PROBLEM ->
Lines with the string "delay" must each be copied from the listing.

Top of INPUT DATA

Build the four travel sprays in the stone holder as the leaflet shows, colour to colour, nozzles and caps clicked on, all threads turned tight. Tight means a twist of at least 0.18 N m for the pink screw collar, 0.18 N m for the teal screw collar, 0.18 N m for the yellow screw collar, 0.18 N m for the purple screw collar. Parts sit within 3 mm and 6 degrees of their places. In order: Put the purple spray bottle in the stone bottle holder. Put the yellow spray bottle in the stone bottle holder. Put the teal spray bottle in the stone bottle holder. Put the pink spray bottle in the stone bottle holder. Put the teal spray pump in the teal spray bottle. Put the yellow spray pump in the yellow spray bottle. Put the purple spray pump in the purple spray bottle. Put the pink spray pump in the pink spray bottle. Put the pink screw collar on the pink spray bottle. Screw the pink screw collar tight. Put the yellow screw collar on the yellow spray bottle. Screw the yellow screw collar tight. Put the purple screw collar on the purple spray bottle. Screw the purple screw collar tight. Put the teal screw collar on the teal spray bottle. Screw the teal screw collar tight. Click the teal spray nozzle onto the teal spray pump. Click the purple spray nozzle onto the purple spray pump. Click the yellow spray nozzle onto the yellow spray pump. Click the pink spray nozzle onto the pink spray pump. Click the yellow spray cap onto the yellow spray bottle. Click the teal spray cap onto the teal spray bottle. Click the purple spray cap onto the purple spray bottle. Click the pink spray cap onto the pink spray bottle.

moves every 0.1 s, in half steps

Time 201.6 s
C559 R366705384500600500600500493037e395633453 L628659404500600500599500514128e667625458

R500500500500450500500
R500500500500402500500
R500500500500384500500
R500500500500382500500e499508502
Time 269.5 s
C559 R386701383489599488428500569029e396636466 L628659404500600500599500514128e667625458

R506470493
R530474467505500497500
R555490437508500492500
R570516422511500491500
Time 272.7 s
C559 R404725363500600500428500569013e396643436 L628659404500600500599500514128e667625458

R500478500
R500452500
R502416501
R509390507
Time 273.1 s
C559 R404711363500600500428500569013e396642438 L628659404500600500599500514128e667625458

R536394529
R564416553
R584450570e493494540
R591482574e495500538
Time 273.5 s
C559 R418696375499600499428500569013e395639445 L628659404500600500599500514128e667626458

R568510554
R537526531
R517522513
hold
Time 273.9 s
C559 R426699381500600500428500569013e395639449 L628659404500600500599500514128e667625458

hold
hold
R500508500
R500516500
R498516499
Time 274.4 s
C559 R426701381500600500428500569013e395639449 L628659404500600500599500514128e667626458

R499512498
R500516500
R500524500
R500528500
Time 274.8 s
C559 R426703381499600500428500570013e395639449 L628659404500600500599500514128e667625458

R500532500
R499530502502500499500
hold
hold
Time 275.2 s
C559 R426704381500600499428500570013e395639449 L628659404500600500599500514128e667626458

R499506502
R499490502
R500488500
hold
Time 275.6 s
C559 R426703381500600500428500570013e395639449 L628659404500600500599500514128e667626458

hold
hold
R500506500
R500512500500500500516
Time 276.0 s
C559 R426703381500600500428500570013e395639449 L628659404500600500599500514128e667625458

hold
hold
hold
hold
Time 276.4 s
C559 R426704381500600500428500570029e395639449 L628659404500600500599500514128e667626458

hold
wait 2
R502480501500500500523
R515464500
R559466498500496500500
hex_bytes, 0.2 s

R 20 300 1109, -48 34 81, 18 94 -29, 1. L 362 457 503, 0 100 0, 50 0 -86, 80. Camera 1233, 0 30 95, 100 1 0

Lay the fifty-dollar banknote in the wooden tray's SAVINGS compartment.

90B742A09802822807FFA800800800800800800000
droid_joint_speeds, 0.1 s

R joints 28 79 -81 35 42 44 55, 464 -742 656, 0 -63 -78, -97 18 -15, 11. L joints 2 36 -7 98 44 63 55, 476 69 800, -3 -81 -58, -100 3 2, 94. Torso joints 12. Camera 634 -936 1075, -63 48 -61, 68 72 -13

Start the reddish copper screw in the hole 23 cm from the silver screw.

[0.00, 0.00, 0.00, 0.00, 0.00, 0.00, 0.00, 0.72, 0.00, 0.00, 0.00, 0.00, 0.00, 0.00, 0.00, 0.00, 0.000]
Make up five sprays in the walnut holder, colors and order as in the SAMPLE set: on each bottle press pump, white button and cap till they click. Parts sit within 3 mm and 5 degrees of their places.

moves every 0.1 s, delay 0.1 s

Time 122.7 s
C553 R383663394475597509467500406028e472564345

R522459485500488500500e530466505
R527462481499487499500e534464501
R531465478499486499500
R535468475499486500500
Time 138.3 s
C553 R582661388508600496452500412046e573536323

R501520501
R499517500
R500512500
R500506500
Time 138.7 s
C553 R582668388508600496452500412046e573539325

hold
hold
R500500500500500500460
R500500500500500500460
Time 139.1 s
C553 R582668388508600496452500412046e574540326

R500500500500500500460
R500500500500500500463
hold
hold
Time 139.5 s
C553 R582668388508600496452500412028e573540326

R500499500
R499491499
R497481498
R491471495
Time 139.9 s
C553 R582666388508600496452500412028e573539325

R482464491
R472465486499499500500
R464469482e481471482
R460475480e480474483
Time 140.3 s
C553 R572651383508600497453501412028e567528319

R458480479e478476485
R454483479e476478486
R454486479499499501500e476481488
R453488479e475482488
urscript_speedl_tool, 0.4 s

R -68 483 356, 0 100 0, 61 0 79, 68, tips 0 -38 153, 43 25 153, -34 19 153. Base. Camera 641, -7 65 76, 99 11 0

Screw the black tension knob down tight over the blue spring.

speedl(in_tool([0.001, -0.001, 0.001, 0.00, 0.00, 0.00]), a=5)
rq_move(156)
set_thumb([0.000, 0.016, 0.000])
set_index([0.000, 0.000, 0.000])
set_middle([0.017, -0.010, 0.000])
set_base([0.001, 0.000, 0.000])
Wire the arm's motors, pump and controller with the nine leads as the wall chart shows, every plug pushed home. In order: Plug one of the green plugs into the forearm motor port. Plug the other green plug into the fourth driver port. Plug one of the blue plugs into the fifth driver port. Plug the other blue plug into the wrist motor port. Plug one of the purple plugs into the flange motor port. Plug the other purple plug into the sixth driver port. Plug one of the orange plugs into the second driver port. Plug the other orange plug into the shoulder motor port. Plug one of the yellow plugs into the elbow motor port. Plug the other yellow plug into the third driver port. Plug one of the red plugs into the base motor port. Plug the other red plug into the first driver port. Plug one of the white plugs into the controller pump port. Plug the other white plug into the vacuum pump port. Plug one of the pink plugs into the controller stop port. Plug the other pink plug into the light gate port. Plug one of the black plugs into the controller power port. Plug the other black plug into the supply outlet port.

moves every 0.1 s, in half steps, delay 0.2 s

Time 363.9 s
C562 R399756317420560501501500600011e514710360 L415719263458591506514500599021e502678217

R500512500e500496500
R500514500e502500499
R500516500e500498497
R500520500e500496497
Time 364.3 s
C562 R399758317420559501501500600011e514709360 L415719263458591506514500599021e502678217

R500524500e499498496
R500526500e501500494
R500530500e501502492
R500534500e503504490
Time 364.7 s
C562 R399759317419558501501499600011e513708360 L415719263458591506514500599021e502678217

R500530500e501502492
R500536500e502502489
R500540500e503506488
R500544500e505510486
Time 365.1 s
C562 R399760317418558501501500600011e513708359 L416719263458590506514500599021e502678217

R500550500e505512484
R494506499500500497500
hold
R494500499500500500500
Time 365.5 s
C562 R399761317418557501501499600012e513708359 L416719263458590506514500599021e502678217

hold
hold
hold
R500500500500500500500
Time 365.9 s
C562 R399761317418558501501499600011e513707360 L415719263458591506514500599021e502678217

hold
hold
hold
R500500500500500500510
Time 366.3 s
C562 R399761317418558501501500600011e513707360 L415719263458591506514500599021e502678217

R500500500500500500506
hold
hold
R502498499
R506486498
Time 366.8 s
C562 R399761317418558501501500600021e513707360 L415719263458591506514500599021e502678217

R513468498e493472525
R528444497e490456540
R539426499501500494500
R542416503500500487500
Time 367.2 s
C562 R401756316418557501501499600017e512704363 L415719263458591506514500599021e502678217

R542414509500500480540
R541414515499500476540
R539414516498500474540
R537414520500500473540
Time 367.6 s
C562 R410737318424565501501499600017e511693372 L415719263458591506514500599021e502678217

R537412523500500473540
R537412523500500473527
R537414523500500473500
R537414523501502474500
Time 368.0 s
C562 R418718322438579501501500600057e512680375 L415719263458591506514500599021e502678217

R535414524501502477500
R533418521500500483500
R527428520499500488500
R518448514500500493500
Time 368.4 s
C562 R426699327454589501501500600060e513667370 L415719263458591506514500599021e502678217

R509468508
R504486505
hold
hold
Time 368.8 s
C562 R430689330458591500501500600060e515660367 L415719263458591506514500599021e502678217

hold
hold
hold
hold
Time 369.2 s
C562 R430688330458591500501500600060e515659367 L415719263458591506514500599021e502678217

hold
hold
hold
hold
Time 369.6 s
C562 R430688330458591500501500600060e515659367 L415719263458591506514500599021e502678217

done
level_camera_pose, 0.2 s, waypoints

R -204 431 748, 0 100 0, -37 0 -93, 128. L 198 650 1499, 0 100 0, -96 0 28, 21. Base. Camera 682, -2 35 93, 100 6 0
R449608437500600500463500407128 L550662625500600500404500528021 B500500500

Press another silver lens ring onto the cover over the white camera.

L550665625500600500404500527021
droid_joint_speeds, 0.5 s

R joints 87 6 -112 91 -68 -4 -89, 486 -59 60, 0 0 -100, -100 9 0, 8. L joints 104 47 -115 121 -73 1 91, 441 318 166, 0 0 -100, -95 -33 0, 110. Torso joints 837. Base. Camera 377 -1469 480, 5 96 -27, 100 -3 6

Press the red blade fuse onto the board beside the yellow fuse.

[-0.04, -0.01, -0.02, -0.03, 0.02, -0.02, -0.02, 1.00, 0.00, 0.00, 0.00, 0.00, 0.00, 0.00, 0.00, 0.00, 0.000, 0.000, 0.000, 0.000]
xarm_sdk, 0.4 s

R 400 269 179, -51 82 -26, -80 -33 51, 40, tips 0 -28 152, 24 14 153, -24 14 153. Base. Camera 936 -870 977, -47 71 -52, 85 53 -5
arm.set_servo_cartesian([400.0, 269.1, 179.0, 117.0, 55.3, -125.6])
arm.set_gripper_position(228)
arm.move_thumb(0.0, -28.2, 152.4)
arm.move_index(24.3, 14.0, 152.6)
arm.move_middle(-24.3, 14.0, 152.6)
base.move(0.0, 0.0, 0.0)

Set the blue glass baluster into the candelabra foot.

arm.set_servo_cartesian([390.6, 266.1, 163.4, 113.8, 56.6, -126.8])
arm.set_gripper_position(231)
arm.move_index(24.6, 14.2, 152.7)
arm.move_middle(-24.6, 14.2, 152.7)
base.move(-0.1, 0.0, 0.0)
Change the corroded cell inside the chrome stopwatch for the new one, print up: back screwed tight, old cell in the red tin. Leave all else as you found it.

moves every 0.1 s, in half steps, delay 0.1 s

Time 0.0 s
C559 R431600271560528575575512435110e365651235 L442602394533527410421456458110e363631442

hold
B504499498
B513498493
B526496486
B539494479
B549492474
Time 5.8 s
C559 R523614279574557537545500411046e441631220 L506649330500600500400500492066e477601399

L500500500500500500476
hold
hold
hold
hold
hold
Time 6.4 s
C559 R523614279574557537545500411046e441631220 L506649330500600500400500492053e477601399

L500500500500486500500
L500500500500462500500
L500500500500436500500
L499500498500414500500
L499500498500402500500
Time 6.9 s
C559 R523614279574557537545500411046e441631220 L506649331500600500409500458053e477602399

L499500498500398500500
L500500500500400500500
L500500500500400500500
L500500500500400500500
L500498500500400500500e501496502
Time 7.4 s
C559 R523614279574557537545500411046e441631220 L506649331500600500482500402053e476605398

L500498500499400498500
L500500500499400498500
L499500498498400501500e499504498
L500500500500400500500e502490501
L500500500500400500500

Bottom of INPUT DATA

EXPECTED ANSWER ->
moves every 0.1 s, delay 0.1 s
moves every 0.1 s, in half steps, delay 0.2 s
moves every 0.1 s, in half steps, delay 0.1 s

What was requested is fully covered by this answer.